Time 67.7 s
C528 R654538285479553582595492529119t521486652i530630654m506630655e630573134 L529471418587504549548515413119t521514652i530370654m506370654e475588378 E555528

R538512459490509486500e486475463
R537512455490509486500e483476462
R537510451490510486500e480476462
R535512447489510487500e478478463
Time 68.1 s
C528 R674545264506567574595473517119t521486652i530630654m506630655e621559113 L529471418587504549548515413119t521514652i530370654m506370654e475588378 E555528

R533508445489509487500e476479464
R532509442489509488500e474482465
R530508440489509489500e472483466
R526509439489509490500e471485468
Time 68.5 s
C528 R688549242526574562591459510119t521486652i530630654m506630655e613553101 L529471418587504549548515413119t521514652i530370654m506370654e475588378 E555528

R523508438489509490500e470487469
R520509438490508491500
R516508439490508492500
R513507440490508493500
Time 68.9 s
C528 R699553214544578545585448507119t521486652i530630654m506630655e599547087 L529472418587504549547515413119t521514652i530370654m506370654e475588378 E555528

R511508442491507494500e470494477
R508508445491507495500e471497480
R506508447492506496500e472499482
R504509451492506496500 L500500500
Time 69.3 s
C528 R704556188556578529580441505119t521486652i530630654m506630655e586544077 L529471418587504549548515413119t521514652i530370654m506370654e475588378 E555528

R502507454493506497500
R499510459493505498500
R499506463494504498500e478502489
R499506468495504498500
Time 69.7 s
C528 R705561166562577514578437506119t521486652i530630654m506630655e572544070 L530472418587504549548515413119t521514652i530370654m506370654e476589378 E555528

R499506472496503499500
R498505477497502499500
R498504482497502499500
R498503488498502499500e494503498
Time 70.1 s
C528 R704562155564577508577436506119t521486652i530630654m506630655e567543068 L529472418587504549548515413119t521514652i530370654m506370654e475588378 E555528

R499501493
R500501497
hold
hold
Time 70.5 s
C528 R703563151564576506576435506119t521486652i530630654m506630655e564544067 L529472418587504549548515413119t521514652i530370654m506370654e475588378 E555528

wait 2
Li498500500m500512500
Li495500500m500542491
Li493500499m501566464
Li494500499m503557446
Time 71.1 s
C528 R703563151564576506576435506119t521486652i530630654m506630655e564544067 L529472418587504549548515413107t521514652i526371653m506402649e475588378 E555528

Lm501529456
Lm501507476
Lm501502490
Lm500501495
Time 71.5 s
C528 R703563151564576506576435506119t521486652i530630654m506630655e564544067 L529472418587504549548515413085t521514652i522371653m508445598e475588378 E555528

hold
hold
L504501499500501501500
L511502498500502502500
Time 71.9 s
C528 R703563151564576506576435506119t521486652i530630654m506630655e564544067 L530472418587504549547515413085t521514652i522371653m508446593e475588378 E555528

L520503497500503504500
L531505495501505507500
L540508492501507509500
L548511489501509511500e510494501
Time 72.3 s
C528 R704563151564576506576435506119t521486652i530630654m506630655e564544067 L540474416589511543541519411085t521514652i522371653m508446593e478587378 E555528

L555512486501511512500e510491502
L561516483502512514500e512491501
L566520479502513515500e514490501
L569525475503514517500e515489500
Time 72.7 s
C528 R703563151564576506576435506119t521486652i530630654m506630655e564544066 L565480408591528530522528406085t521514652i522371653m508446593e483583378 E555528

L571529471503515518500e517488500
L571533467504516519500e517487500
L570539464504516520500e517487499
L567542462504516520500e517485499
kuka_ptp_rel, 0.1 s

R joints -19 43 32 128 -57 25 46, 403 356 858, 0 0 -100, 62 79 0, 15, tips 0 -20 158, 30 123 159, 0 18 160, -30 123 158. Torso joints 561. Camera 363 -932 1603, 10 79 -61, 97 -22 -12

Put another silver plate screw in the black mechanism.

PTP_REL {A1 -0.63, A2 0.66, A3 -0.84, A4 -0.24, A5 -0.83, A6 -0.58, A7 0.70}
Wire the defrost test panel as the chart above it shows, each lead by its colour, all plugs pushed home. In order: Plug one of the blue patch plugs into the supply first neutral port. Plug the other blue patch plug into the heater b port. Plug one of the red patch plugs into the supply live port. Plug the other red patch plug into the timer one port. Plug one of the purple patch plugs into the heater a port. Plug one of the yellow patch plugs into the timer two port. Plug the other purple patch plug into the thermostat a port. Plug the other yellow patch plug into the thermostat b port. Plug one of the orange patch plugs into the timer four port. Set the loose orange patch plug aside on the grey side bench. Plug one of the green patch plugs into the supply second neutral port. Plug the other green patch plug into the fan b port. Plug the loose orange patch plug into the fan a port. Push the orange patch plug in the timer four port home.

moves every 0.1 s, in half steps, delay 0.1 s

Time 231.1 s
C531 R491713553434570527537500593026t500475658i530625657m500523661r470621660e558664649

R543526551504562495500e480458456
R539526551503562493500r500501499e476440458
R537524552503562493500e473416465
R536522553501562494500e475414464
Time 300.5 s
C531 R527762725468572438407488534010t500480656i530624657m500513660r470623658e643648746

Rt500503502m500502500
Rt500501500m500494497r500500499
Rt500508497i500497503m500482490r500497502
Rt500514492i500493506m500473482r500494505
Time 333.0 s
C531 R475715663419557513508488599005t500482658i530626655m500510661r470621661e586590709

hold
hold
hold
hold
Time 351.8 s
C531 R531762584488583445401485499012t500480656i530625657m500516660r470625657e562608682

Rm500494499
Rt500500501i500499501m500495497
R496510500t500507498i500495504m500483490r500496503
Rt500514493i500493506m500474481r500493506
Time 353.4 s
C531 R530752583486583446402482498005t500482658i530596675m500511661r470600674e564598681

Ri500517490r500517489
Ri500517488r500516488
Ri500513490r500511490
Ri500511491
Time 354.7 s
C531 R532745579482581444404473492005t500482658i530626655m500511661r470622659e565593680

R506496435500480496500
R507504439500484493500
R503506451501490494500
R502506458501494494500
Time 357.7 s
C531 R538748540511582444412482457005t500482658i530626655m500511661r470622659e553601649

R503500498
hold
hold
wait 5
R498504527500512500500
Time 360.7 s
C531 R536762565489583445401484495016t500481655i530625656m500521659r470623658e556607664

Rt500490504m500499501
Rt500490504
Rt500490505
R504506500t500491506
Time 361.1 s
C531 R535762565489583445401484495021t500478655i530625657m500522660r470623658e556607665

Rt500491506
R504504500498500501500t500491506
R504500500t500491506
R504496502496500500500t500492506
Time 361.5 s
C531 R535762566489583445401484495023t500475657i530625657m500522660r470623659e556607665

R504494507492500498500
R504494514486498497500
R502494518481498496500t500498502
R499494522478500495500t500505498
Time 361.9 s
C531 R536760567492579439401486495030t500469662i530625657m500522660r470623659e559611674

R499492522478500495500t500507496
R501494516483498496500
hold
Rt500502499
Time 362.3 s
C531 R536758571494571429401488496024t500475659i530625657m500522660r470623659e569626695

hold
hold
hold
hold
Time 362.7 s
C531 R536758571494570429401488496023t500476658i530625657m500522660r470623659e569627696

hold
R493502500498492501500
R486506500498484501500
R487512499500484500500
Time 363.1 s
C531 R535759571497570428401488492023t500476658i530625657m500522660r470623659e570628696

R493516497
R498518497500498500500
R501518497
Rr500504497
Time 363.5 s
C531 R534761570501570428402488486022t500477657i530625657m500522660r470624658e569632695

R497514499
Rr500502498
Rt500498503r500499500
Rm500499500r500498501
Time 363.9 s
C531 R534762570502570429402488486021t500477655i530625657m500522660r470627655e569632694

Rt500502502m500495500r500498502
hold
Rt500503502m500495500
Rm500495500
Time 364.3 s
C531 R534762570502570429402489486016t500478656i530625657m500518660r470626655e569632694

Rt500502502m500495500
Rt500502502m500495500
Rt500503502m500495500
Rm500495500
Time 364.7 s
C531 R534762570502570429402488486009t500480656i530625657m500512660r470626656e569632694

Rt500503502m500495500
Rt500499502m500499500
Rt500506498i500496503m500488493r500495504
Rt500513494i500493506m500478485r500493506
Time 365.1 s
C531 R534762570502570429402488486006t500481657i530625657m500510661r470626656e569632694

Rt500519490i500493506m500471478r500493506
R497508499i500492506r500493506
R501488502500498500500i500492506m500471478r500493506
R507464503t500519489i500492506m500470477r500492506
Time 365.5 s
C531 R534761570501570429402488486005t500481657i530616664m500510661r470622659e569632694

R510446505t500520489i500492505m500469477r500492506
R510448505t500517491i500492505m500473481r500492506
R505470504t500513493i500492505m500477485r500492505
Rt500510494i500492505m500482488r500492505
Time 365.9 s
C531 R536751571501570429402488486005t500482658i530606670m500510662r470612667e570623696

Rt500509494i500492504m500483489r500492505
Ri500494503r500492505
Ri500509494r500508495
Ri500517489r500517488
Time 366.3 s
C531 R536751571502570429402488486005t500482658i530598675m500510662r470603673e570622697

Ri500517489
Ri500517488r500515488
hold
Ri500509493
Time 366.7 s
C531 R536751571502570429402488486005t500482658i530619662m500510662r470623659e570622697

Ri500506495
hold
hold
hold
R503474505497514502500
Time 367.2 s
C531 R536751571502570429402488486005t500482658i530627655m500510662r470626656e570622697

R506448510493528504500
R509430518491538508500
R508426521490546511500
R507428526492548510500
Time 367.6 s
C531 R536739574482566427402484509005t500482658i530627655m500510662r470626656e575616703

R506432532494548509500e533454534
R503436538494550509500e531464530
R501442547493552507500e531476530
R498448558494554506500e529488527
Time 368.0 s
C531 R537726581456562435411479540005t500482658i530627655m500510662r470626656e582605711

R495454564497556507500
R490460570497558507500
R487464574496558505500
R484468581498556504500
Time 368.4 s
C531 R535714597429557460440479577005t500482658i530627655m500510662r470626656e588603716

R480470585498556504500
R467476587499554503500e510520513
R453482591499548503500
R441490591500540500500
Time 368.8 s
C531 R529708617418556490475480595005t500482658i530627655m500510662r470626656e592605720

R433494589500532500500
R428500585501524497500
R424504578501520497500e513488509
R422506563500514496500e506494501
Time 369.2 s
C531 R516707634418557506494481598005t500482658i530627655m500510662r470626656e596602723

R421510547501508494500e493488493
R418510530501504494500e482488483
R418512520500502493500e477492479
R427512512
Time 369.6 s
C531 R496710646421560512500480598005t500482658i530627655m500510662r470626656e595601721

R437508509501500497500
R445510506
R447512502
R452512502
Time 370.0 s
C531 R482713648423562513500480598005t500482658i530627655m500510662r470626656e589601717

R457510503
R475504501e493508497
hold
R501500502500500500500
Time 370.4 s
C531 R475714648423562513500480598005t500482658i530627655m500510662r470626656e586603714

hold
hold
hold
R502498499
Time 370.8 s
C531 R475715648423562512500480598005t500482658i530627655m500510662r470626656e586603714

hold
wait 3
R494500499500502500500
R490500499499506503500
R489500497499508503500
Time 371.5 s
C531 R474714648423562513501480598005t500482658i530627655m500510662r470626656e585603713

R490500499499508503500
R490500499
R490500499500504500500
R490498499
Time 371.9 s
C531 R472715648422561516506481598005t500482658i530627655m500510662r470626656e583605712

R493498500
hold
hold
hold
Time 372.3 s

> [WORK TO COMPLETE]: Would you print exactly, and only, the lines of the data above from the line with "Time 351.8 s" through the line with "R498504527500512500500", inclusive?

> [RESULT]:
Time 351.8 s
C531 R531762584488583445401485499012t500480656i530625657m500516660r470625657e562608682

Rm500494499
Rt500500501i500499501m500495497
R496510500t500507498i500495504m500483490r500496503
Rt500514493i500493506m500474481r500493506
Time 353.4 s
C531 R530752583486583446402482498005t500482658i530596675m500511661r470600674e564598681

Ri500517490r500517489
Ri500517488r500516488
Ri500513490r500511490
Ri500511491
Time 354.7 s
C531 R532745579482581444404473492005t500482658i530626655m500511661r470622659e565593680

R506496435500480496500
R507504439500484493500
R503506451501490494500
R502506458501494494500
Time 357.7 s
C531 R538748540511582444412482457005t500482658i530626655m500511661r470622659e553601649

R503500498
hold
hold
wait 5
R498504527500512500500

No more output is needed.